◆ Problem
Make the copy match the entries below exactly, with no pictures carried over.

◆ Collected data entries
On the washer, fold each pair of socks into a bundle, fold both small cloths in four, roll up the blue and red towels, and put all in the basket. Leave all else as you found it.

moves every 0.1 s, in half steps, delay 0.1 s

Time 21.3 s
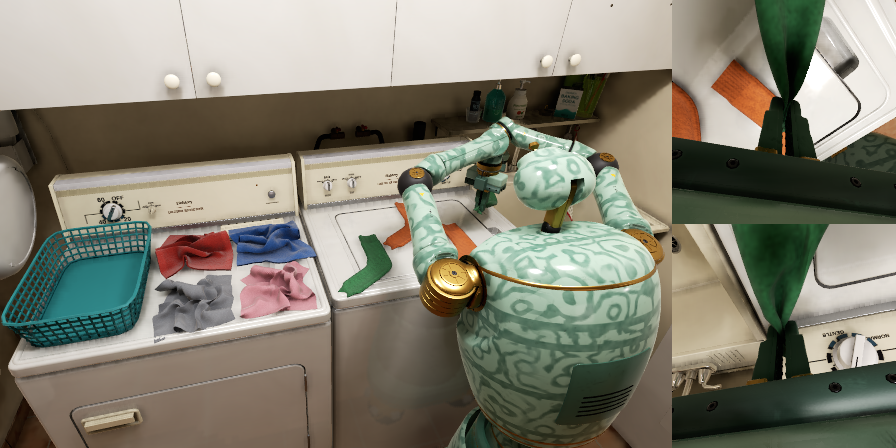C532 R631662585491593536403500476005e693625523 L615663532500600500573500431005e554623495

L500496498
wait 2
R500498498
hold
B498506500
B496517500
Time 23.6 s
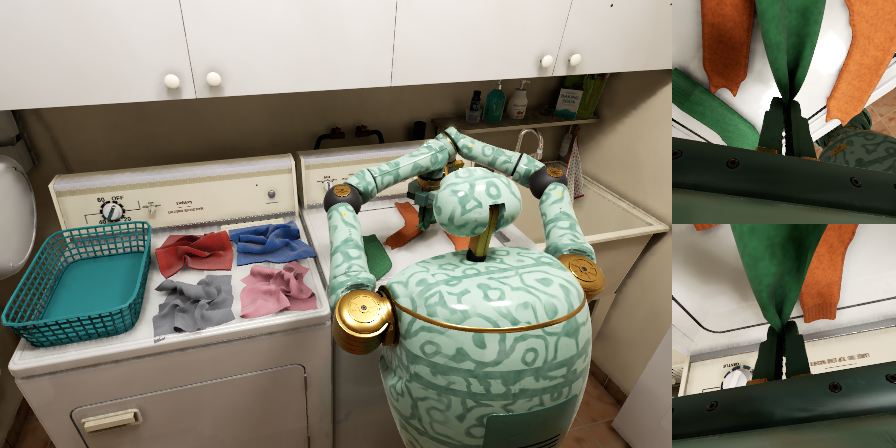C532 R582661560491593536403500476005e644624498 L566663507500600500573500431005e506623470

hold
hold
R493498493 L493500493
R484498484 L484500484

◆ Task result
On the washer, fold each pair of socks into a bundle, fold both small cloths in four, roll up the blue and red towels, and put all in the basket. Leave all else as you found it.

moves every 0.1 s, in half steps, delay 0.1 s

Time 21.3 s
C532 R631662585491593536403500476005e693625523 L615663532500600500573500431005e554623495

L500496498
wait 2
R500498498
hold
B498506500
B496517500
Time 23.6 s
C532 R582661560491593536403500476005e644624498 L566663507500600500573500431005e506623470

hold
hold
R493498493 L493500493
R484498484 L484500484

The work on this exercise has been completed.